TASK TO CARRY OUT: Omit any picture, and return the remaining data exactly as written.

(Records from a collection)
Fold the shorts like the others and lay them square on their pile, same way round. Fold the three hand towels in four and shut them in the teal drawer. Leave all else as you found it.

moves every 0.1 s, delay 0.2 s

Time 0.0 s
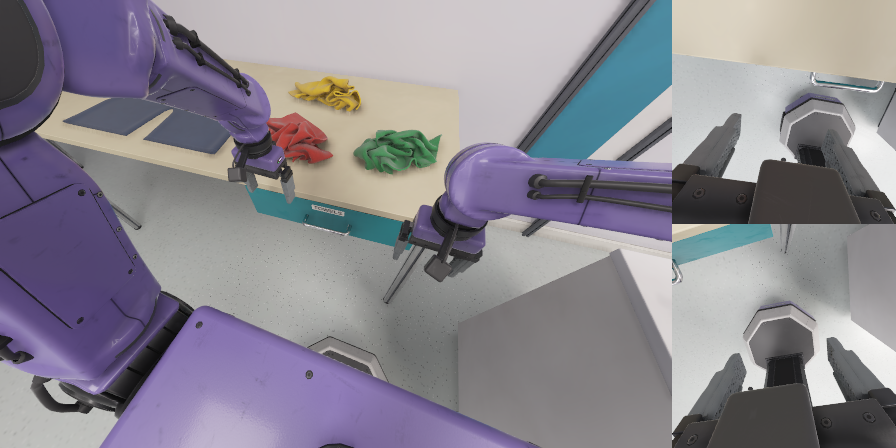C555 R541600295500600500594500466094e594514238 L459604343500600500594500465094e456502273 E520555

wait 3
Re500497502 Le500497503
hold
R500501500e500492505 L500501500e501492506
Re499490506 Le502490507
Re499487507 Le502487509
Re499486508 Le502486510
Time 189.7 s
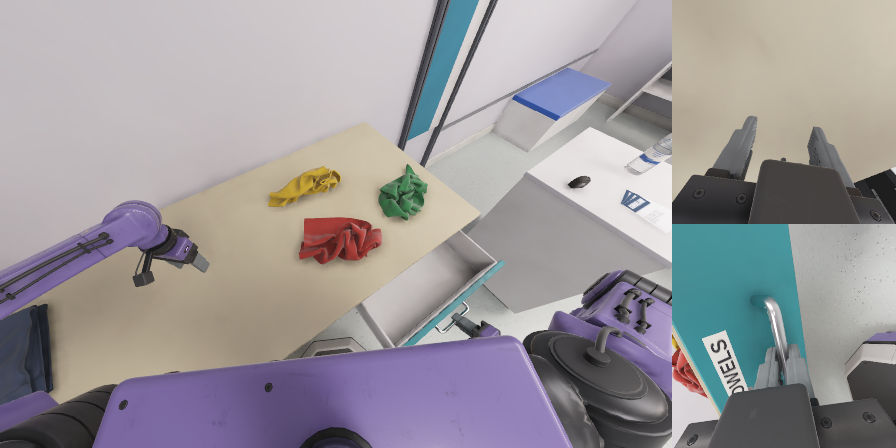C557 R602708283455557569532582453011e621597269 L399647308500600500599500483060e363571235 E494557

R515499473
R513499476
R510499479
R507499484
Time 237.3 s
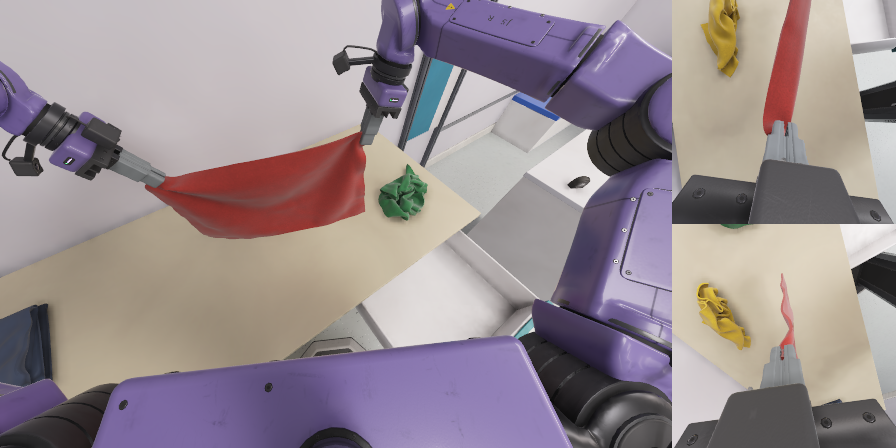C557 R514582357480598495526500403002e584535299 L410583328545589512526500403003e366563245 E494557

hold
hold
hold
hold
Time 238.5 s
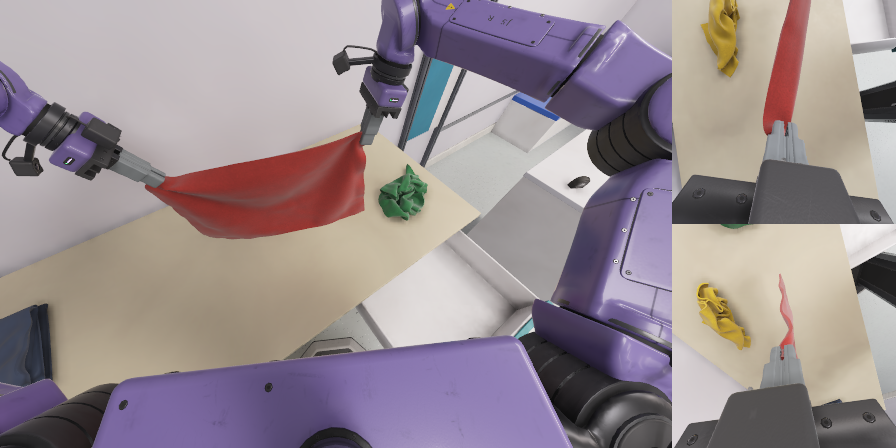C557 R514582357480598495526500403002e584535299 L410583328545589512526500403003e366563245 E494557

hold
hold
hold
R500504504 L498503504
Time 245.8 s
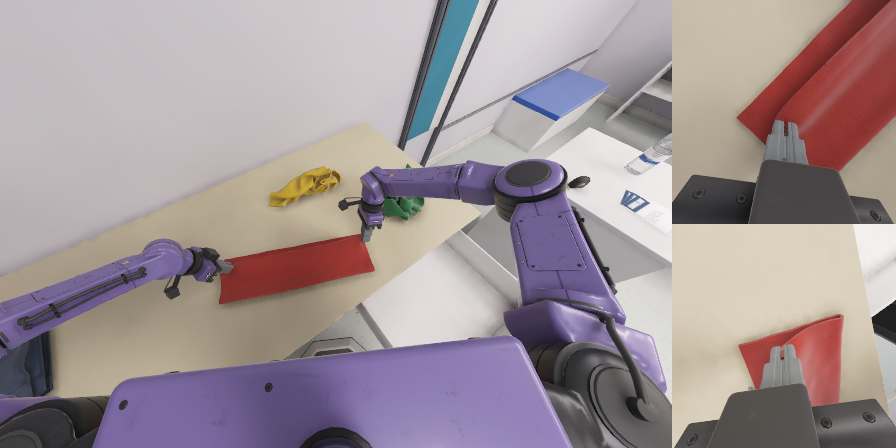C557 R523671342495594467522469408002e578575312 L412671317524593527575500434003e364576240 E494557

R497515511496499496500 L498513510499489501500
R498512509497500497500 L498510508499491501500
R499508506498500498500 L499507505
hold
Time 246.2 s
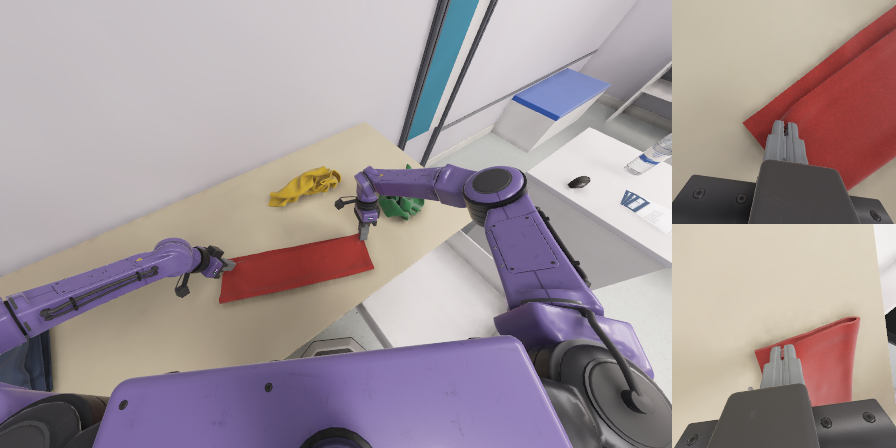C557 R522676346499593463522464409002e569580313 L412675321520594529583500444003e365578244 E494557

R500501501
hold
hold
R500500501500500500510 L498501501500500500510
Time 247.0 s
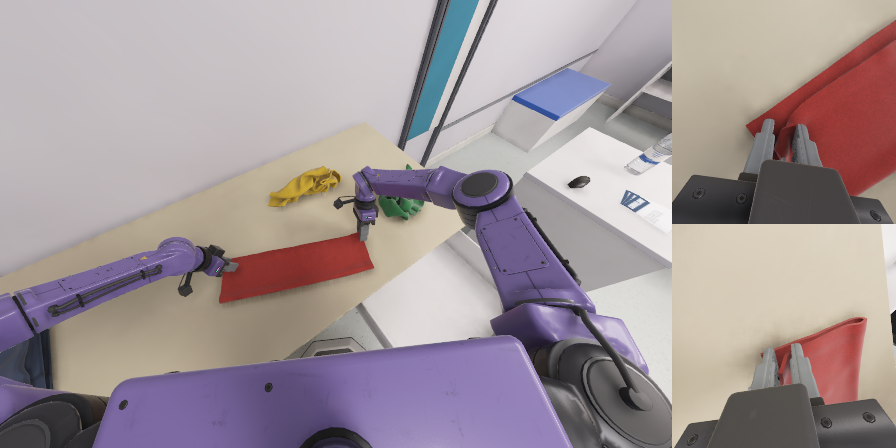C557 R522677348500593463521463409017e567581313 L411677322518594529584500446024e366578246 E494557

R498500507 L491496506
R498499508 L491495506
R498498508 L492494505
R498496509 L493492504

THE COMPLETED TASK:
Fold the shorts like the others and lay them square on their pile, same way round. Fold the three hand towels in four and shut them in the teal drawer. Leave all else as you found it.

moves every 0.1 s, delay 0.2 s

Time 0.0 s
C555 R541600295500600500594500466094e594514238 L459604343500600500594500465094e456502273 E520555

wait 3
Re500497502 Le500497503
hold
R500501500e500492505 L500501500e501492506
Re499490506 Le502490507
Re499487507 Le502487509
Re499486508 Le502486510
Time 189.7 s
C557 R602708283455557569532582453011e621597269 L399647308500600500599500483060e363571235 E494557

R515499473
R513499476
R510499479
R507499484
Time 237.3 s
C557 R514582357480598495526500403002e584535299 L410583328545589512526500403003e366563245 E494557

hold
hold
hold
hold
Time 238.5 s
C557 R514582357480598495526500403002e584535299 L410583328545589512526500403003e366563245 E494557

hold
hold
hold
R500504504 L498503504
Time 245.8 s
C557 R523671342495594467522469408002e578575312 L412671317524593527575500434003e364576240 E494557

R497515511496499496500 L498513510499489501500
R498512509497500497500 L498510508499491501500
R499508506498500498500 L499507505
hold
Time 246.2 s
C557 R522676346499593463522464409002e569580313 L412675321520594529583500444003e365578244 E494557

R500501501
hold
hold
R500500501500500500510 L498501501500500500510
Time 247.0 s
C557 R522677348500593463521463409017e567581313 L411677322518594529584500446024e366578246 E494557

R498500507 L491496506
R498499508 L491495506
R498498508 L492494505
R498496509 L493492504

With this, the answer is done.